Search and Recommendations ...

Resolved
Aug 29 at 13:14 CEST

Postmortem - 2025-08-29

Overview

Earlier today, the search, recommendation, and chat services at api.clerk.io began malfunctioning, returning an InternalError with the message: "An internal error occurred. If you need assistance, please contact our support team."

Timeline:

All times CEST.

09:29 - A dependency update from our APM provider (Application Performance Monitoring) was staged for test and deployment. It contained no behavior changes on our part; dependency updates like these are routinely performed without issue.
09:31 - The update entered the testing pipeline and underwent unit and integration tests.
09:43 - The full testing pipeline was completed with no issues, and a blue/green deployment was started in production.

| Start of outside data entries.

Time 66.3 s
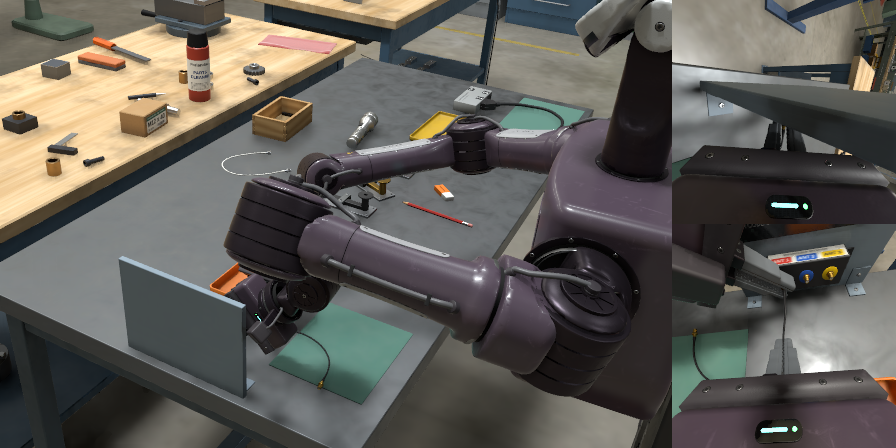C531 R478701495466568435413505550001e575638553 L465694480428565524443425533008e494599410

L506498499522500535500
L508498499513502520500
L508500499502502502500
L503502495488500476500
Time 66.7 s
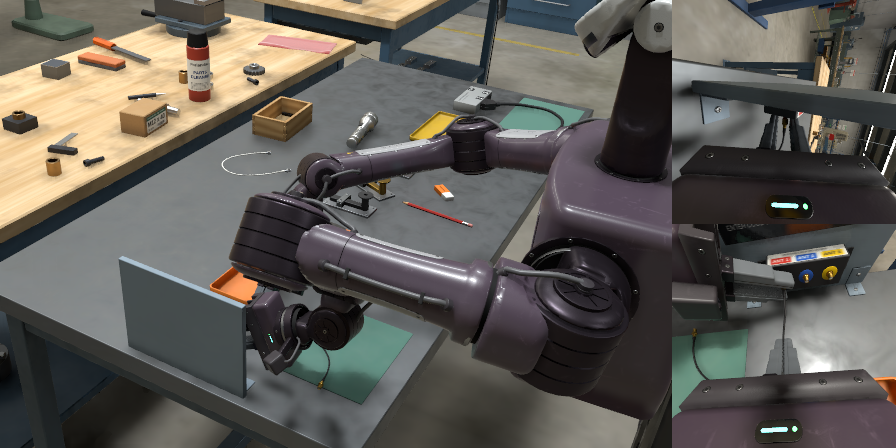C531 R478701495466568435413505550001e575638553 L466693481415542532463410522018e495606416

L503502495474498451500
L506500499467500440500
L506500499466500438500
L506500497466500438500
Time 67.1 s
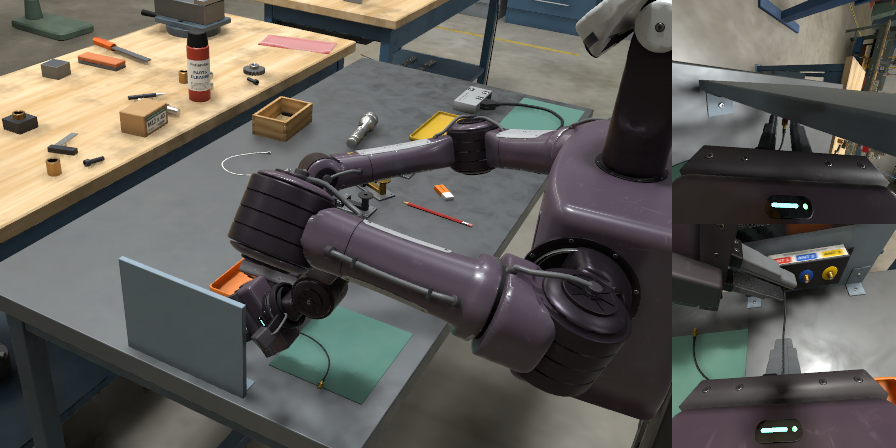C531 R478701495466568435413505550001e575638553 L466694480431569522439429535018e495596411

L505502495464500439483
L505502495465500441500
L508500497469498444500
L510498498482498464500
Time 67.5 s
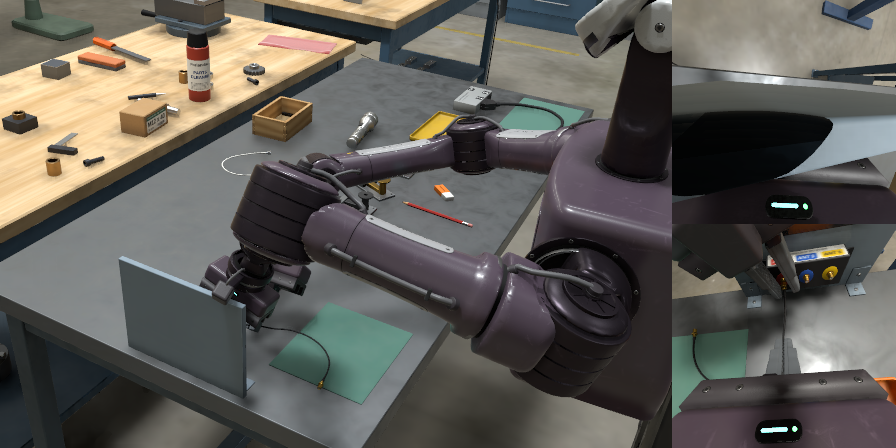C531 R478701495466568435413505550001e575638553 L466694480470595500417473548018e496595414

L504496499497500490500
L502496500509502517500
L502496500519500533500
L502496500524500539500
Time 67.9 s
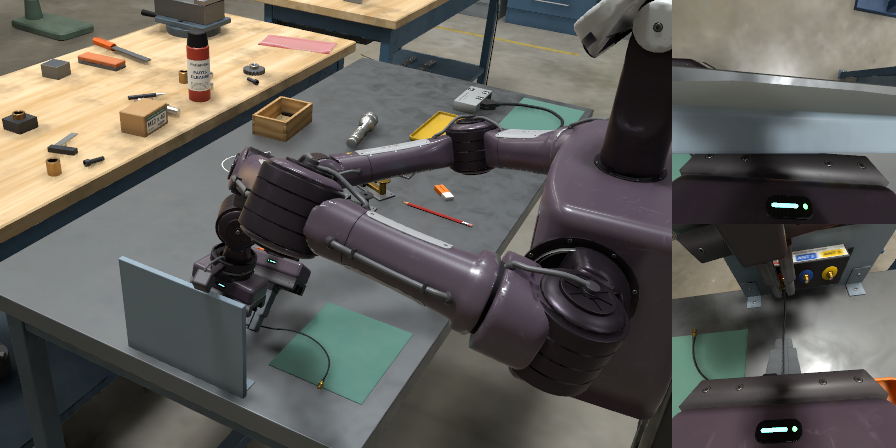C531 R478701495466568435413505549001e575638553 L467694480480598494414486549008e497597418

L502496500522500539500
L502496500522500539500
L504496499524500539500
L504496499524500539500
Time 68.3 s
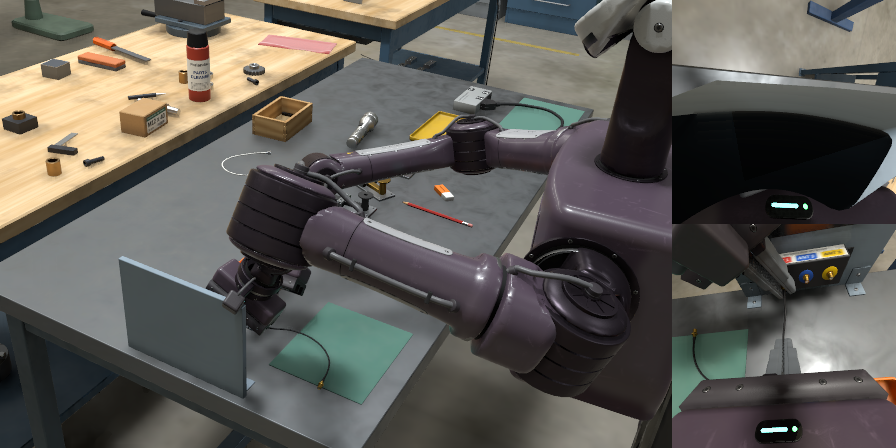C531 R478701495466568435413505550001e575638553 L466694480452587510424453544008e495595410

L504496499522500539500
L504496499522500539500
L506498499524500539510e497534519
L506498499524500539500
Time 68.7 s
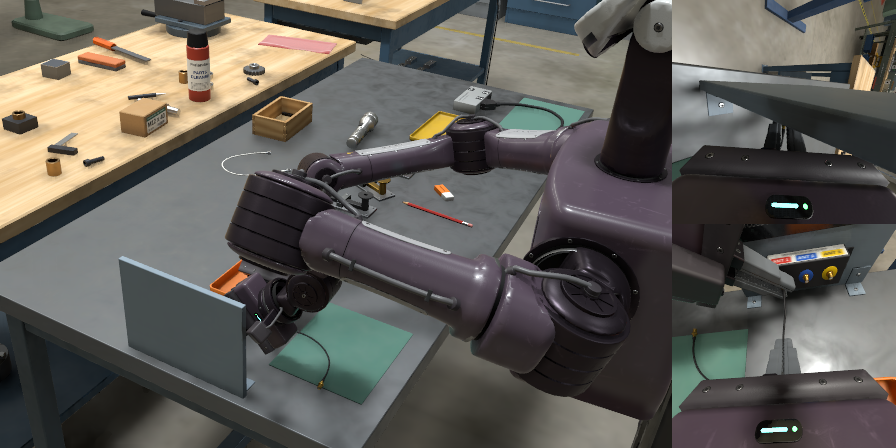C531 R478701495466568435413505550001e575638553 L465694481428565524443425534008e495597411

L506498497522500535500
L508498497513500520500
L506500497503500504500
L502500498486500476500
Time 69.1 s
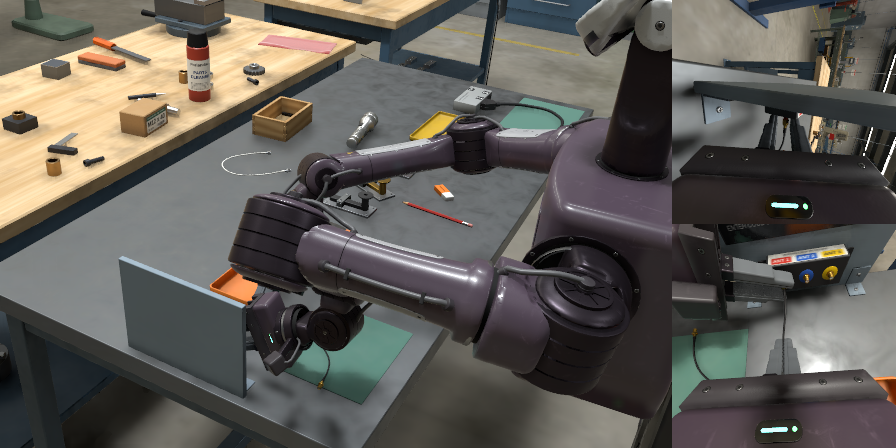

A full set of servers was spun up with the new APM dependency.
09:44 - All new instances reported ready and began taking fractional traffic.
09:49 - No errors were detected in the new instances, and the old instances began spinning down, increasing traffic to the patched instances.
09:50 - An internal Redis server handling data queues showed a rapid—but not critical—rise in memory usage.
09:51 - To avoid crashing, the Redis instance began refusing new write commands. This led to several services that rely on this queue system malfunctioning in unexpected ways.
- Due to the structure of our internal and external monitoring, these issues occurred in a "gap" between automatic monitors and were not reported.
- External monitors use an endpoint that does not rely on visitor or message logging, so they did not report the error.
- Internal monitoring observed Redis closing connections but not out-of-memory conditions, and did not alert.
~10:20 - The issue was reported, and internal escalation began.
10:34 - The issue was identified as stemming from either of two updates, and both were staged for rollback.
10:47 - All code changes were rolled back, and normal operation was restored.

Remediation:

Several measures have been and will be taken to prevent similar issues in the future:

The endpoint used for external monitoring will be modified to be more thorough and to "fail" earlier.
External monitoring will be strengthened with additional requests that actively exercise different features, allowing us to detect issues in specific subsystems.
Internal policy and training for error reporting and escalation will be updated to ensure faster responses to errors reported outside our established monitoring.
The issue cannot yet be reproduced in development; we will work with the APM vendor to reproduce and isolate the behavior in a controlled environment and will update this document with a confirmed root cause.

Updated
Aug 29 at 10:47 CEST

We did a rollback and will investigate further.

Created
Aug 29 at 10:01 CEST

Doing internal updates of dependencies, we encountered a problem that affected some parts of our search and recommendations.
We are very sorry for the inconvenience

Search and Recommendations issues.